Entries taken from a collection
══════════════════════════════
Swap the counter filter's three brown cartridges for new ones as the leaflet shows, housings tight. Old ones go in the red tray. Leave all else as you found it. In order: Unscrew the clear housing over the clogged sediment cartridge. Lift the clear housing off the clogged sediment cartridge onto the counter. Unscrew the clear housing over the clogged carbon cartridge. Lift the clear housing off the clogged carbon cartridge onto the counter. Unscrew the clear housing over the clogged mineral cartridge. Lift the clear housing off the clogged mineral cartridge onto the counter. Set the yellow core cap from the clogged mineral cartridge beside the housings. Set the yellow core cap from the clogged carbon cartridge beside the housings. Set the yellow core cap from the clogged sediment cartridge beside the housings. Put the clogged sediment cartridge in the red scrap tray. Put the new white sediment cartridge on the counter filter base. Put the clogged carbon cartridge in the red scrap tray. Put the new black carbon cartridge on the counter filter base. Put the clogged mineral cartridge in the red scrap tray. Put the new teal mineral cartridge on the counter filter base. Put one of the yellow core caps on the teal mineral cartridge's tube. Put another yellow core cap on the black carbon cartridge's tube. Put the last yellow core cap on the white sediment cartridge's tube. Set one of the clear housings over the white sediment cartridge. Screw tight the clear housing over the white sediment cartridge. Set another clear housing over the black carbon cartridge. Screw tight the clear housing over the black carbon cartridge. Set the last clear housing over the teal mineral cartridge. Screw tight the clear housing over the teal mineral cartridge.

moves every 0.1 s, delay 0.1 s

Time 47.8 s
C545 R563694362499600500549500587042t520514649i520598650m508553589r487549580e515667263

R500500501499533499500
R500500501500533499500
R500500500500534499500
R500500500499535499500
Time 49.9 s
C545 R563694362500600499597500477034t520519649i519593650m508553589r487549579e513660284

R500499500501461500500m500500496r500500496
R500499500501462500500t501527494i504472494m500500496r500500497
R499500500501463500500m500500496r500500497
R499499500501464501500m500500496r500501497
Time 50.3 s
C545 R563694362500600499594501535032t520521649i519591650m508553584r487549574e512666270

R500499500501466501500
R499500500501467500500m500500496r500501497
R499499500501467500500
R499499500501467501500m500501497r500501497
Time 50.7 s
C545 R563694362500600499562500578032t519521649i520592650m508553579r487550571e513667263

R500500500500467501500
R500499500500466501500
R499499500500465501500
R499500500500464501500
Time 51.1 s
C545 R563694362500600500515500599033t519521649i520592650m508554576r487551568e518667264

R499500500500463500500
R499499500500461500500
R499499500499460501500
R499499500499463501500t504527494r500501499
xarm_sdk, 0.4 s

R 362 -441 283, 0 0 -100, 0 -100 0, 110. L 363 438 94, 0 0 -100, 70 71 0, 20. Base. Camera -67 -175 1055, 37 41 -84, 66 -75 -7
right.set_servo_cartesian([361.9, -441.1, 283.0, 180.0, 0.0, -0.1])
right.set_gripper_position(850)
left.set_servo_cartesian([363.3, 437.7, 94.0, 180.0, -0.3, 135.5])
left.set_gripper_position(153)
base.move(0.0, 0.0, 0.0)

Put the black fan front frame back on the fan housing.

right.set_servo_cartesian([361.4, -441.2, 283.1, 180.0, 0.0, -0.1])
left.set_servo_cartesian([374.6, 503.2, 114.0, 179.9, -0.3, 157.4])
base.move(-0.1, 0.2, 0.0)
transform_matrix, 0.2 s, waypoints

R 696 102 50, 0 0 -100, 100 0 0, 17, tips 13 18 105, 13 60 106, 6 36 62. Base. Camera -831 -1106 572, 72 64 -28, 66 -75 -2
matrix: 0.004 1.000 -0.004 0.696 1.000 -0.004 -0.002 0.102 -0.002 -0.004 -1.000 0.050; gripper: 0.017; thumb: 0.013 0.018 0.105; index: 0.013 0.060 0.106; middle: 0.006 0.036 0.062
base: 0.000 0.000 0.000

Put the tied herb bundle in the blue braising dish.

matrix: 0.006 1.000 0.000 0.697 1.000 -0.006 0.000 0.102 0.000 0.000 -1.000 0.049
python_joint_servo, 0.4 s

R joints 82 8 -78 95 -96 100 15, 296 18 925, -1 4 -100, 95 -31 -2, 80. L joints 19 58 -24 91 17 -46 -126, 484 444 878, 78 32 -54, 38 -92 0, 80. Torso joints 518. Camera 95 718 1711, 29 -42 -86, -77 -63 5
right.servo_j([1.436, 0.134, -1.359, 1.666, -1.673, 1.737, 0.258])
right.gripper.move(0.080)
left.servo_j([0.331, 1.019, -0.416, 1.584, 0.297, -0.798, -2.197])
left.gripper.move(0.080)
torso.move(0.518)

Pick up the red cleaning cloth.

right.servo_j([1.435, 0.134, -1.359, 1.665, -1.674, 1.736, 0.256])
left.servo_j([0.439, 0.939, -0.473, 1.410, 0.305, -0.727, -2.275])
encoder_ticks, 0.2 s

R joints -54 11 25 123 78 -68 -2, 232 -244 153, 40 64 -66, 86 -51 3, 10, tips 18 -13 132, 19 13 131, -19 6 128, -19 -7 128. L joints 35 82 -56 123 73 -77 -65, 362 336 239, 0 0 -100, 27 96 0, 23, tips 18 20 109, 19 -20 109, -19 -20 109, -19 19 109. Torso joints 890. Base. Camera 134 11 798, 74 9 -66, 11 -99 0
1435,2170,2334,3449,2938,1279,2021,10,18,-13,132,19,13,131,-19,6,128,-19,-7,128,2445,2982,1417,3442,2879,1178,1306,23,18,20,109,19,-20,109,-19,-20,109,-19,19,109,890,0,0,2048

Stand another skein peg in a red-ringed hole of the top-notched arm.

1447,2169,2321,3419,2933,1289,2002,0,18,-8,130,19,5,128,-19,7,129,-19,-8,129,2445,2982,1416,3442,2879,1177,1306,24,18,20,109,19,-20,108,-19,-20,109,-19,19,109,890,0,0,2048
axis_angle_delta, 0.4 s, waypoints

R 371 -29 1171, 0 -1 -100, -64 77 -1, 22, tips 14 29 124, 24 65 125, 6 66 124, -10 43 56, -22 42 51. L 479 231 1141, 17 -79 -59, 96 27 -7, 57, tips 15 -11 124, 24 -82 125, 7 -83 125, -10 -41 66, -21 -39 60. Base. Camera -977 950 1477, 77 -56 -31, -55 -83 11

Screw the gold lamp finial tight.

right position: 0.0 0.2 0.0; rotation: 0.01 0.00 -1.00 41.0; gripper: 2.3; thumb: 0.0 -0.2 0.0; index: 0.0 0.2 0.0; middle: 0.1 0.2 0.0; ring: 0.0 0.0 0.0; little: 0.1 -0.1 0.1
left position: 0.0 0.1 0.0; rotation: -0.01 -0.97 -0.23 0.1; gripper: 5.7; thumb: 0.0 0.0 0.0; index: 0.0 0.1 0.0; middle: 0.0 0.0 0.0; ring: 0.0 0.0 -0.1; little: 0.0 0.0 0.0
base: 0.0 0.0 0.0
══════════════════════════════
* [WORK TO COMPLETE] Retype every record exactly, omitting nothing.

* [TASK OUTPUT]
Swap the counter filter's three brown cartridges for new ones as the leaflet shows, housings tight. Old ones go in the red tray. Leave all else as you found it. In order: Unscrew the clear housing over the clogged sediment cartridge. Lift the clear housing off the clogged sediment cartridge onto the counter. Unscrew the clear housing over the clogged carbon cartridge. Lift the clear housing off the clogged carbon cartridge onto the counter. Unscrew the clear housing over the clogged mineral cartridge. Lift the clear housing off the clogged mineral cartridge onto the counter. Set the yellow core cap from the clogged mineral cartridge beside the housings. Set the yellow core cap from the clogged carbon cartridge beside the housings. Set the yellow core cap from the clogged sediment cartridge beside the housings. Put the clogged sediment cartridge in the red scrap tray. Put the new white sediment cartridge on the counter filter base. Put the clogged carbon cartridge in the red scrap tray. Put the new black carbon cartridge on the counter filter base. Put the clogged mineral cartridge in the red scrap tray. Put the new teal mineral cartridge on the counter filter base. Put one of the yellow core caps on the teal mineral cartridge's tube. Put another yellow core cap on the black carbon cartridge's tube. Put the last yellow core cap on the white sediment cartridge's tube. Set one of the clear housings over the white sediment cartridge. Screw tight the clear housing over the white sediment cartridge. Set another clear housing over the black carbon cartridge. Screw tight the clear housing over the black carbon cartridge. Set the last clear housing over the teal mineral cartridge. Screw tight the clear housing over the teal mineral cartridge.

moves every 0.1 s, delay 0.1 s

Time 47.8 s
C545 R563694362499600500549500587042t520514649i520598650m508553589r487549580e515667263

R500500501499533499500
R500500501500533499500
R500500500500534499500
R500500500499535499500
Time 49.9 s
C545 R563694362500600499597500477034t520519649i519593650m508553589r487549579e513660284

R500499500501461500500m500500496r500500496
R500499500501462500500t501527494i504472494m500500496r500500497
R499500500501463500500m500500496r500500497
R499499500501464501500m500500496r500501497
Time 50.3 s
C545 R563694362500600499594501535032t520521649i519591650m508553584r487549574e512666270

R500499500501466501500
R499500500501467500500m500500496r500501497
R499499500501467500500
R499499500501467501500m500501497r500501497
Time 50.7 s
C545 R563694362500600499562500578032t519521649i520592650m508553579r487550571e513667263

R500500500500467501500
R500499500500466501500
R499499500500465501500
R499500500500464501500
Time 51.1 s
C545 R563694362500600500515500599033t519521649i520592650m508554576r487551568e518667264

R499500500500463500500
R499499500500461500500
R499499500499460501500
R499499500499463501500t504527494r500501499
xarm_sdk, 0.4 s

R 362 -441 283, 0 0 -100, 0 -100 0, 110. L 363 438 94, 0 0 -100, 70 71 0, 20. Base. Camera -67 -175 1055, 37 41 -84, 66 -75 -7
right.set_servo_cartesian([361.9, -441.1, 283.0, 180.0, 0.0, -0.1])
right.set_gripper_position(850)
left.set_servo_cartesian([363.3, 437.7, 94.0, 180.0, -0.3, 135.5])
left.set_gripper_position(153)
base.move(0.0, 0.0, 0.0)

Put the black fan front frame back on the fan housing.

right.set_servo_cartesian([361.4, -441.2, 283.1, 180.0, 0.0, -0.1])
left.set_servo_cartesian([374.6, 503.2, 114.0, 179.9, -0.3, 157.4])
base.move(-0.1, 0.2, 0.0)
transform_matrix, 0.2 s, waypoints

R 696 102 50, 0 0 -100, 100 0 0, 17, tips 13 18 105, 13 60 106, 6 36 62. Base. Camera -831 -1106 572, 72 64 -28, 66 -75 -2
matrix: 0.004 1.000 -0.004 0.696 1.000 -0.004 -0.002 0.102 -0.002 -0.004 -1.000 0.050; gripper: 0.017; thumb: 0.013 0.018 0.105; index: 0.013 0.060 0.106; middle: 0.006 0.036 0.062
base: 0.000 0.000 0.000

Put the tied herb bundle in the blue braising dish.

matrix: 0.006 1.000 0.000 0.697 1.000 -0.006 0.000 0.102 0.000 0.000 -1.000 0.049
python_joint_servo, 0.4 s

R joints 82 8 -78 95 -96 100 15, 296 18 925, -1 4 -100, 95 -31 -2, 80. L joints 19 58 -24 91 17 -46 -126, 484 444 878, 78 32 -54, 38 -92 0, 80. Torso joints 518. Camera 95 718 1711, 29 -42 -86, -77 -63 5
right.servo_j([1.436, 0.134, -1.359, 1.666, -1.673, 1.737, 0.258])
right.gripper.move(0.080)
left.servo_j([0.331, 1.019, -0.416, 1.584, 0.297, -0.798, -2.197])
left.gripper.move(0.080)
torso.move(0.518)

Pick up the red cleaning cloth.

right.servo_j([1.435, 0.134, -1.359, 1.665, -1.674, 1.736, 0.256])
left.servo_j([0.439, 0.939, -0.473, 1.410, 0.305, -0.727, -2.275])
encoder_ticks, 0.2 s

R joints -54 11 25 123 78 -68 -2, 232 -244 153, 40 64 -66, 86 -51 3, 10, tips 18 -13 132, 19 13 131, -19 6 128, -19 -7 128. L joints 35 82 -56 123 73 -77 -65, 362 336 239, 0 0 -100, 27 96 0, 23, tips 18 20 109, 19 -20 109, -19 -20 109, -19 19 109. Torso joints 890. Base. Camera 134 11 798, 74 9 -66, 11 -99 0
1435,2170,2334,3449,2938,1279,2021,10,18,-13,132,19,13,131,-19,6,128,-19,-7,128,2445,2982,1417,3442,2879,1178,1306,23,18,20,109,19,-20,109,-19,-20,109,-19,19,109,890,0,0,2048

Stand another skein peg in a red-ringed hole of the top-notched arm.

1447,2169,2321,3419,2933,1289,2002,0,18,-8,130,19,5,128,-19,7,129,-19,-8,129,2445,2982,1416,3442,2879,1177,1306,24,18,20,109,19,-20,108,-19,-20,109,-19,19,109,890,0,0,2048
axis_angle_delta, 0.4 s, waypoints

R 371 -29 1171, 0 -1 -100, -64 77 -1, 22, tips 14 29 124, 24 65 125, 6 66 124, -10 43 56, -22 42 51. L 479 231 1141, 17 -79 -59, 96 27 -7, 57, tips 15 -11 124, 24 -82 125, 7 -83 125, -10 -41 66, -21 -39 60. Base. Camera -977 950 1477, 77 -56 -31, -55 -83 11

Screw the gold lamp finial tight.

right position: 0.0 0.2 0.0; rotation: 0.01 0.00 -1.00 41.0; gripper: 2.3; thumb: 0.0 -0.2 0.0; index: 0.0 0.2 0.0; middle: 0.1 0.2 0.0; ring: 0.0 0.0 0.0; little: 0.1 -0.1 0.1
left position: 0.0 0.1 0.0; rotation: -0.01 -0.97 -0.23 0.1; gripper: 5.7; thumb: 0.0 0.0 0.0; index: 0.0 0.1 0.0; middle: 0.0 0.0 0.0; ring: 0.0 0.0 -0.1; little: 0.0 0.0 0.0
base: 0.0 0.0 0.0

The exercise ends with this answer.